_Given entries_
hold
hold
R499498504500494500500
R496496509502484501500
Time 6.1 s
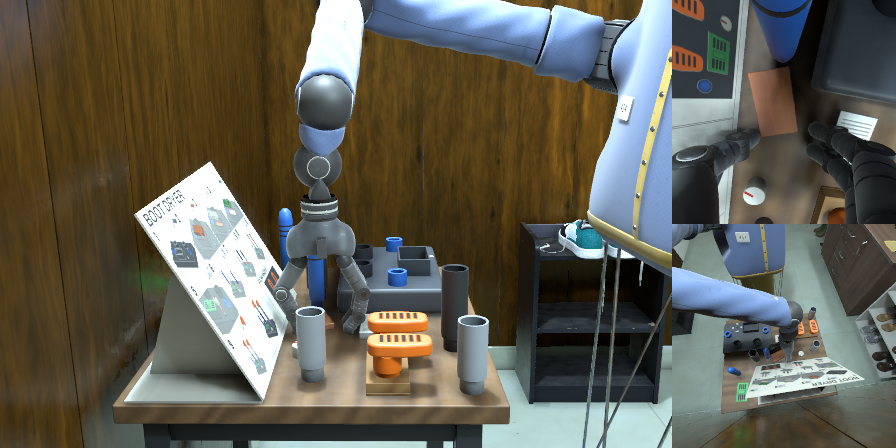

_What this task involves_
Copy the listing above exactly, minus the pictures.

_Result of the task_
hold
hold
R499498504500494500500
R496496509502484501500
Time 6.1 s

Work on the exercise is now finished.